Родственники восприняли Зинаиду плохо, справедливо опасаясь, что это не просто сезонная подруга. Особенно усердствовала сестра Анна. Поэтому перед смертью больной Некрасов, боясь, что его Зину облапошат, обвенчался с сожительницей. Поэт уже почти не мог ходить, а по правилам обряд нужно было совершать в церкви. Друзья Некрасова обратились к военным, и те выдали специальную церковь-палатку, которую установили в доме. Венчание состоялось: Некрасов был босой, в одной нижней рубахе, специально изрезанной: любое давление приносило ему нестерпимую боль.
Болезнь
В 1876 году активную половую жизнь поэта прервали боли в левой ягодице. Он лечил их экстрактом белладонны и опиатами, но бесполезно. Доктора не могли поставить диагноз, и лишь к декабрю знаменитый хирург Склифосовский определил причину: раковая опухоль в прямой кишке! Время было упущено: опухоль разрослась до размеров яблока. Самым ужасным было то, что мучительное состояние могло затянуться на неопределенный срок, а больному было все сложнее выводить каловые массы. Опухоль давила на кишку, просвет в ней оставался микроскопическим, таким, что скоро перестала проходить даже трубка-зонд толщиной с палец. Операцию по созданию колостомы, противоестественного заднего прохода, - предлагали давно, но поэт дал согласие, когда все зашло слишком далеко.

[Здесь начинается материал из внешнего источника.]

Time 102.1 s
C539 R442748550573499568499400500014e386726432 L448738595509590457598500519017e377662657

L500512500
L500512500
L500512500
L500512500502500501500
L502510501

Отечественной медицине Некрасов не верил, поэтому за огромные деньги выписал австрийских врачей. Хирург Теодор Бильрот сделал ему колостому. Операция была сложной, ее Бильрот счел звездной в своей карьере, написав по этому поводу статью в медицинский журнал. Некрасов даже смог встать с кровати и какое-то время шатался по комнате, но боли усилились, и вскоре поэт стал спасаться исключительно морфием. Гости ужасались. Поэт походил на полутруп: худой, бледный, говорил замогильным голосом. В последние несколько месяцев жизни он провел в положении на карачках, издавая непрерывный стон. Врачи выходили от него в слезах, не в силах видеть, как мучается пациент.

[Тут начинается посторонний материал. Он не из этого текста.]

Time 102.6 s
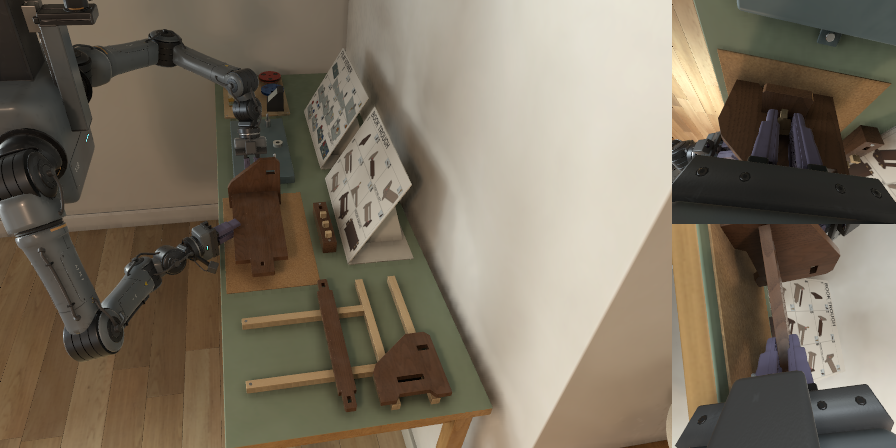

Зиночка денно и нощно ухаживала за Николаем, соревнуясь в этом с его сестрой Анной. Чтобы не спать, Зиночка садилась на пол и смотрела на зажженную свечу. Так она просидела двести дней и ночей и к концу Некрасова из молодой, беленькой и краснощекой женщины превратилась в старуху с желтым лицом. Всю оставшуюся жизнь она носила траур и вспоминала Некрасова с благодарностью, жалея лишь о том, что мало развивалась, а проводила дни в увеселении.

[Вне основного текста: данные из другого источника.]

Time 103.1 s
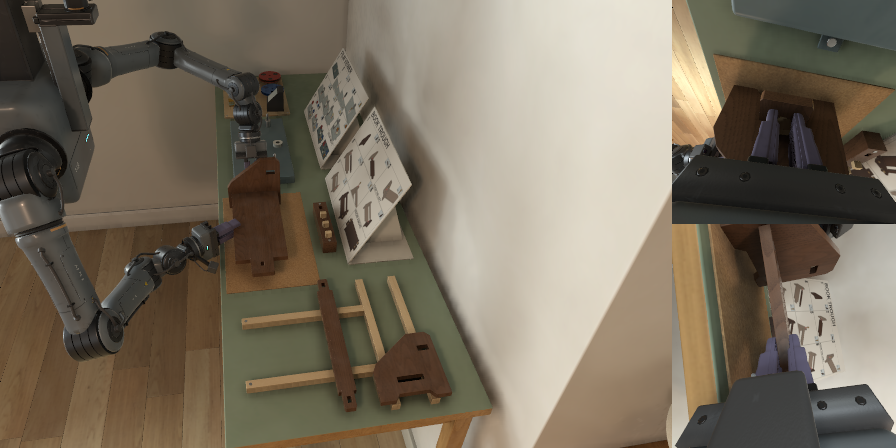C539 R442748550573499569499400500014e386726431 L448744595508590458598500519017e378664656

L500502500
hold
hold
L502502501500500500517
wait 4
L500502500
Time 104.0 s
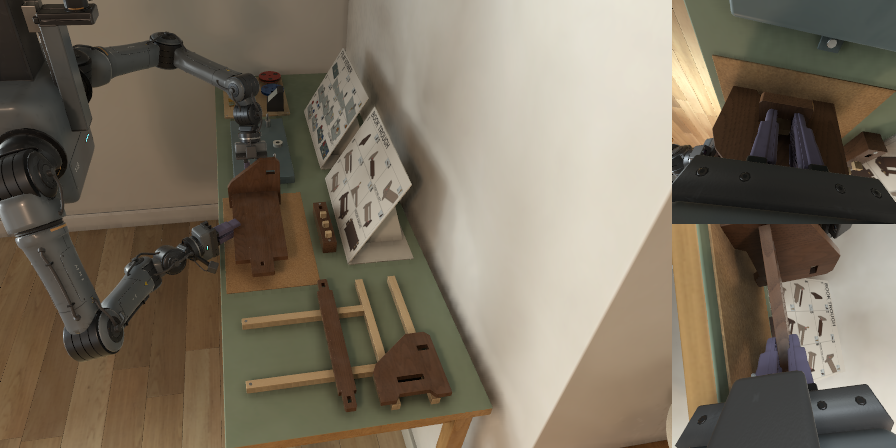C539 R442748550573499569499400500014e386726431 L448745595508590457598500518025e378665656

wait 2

- Болезнь Николая Алексеевича открыла мне, какие страдания на свете бывают, а смерть его, что он за человек был, показала, - повторяла она.
Завещание Некрасова не вызвало энтузиазма у родственников. Оказалось, что особых денег у поэта не осталось (после смерти долго судачили, где его миллионы). И тем не менее он упомянул в завещании всех, с кем жил: и Авдотью Панаеву, и мадам Селину, и любимых слуг. А Зиночке отписал недвижимость в Новгородской губернии и все движимое имущество из квартиры в Петербурге, за исключением ружей.
Впрочем, распорядиться всем этим Зиночка не сумела: раздала родственникам Некрасова. Кроме одного: сразу после смерти поэта она выкупила участок земли рядом с его могилой. И сколько сестра Анна ни просила перекупить - так и не продала ей.
Когда после похорон женщина поехала в Карабиху, брат поэта не пустил ее даже на порог. Вдова уехала в Саратов, и там ее облапошила местная секта. Так, в бедности она прожила свой век в Саратове, где и была похоронена.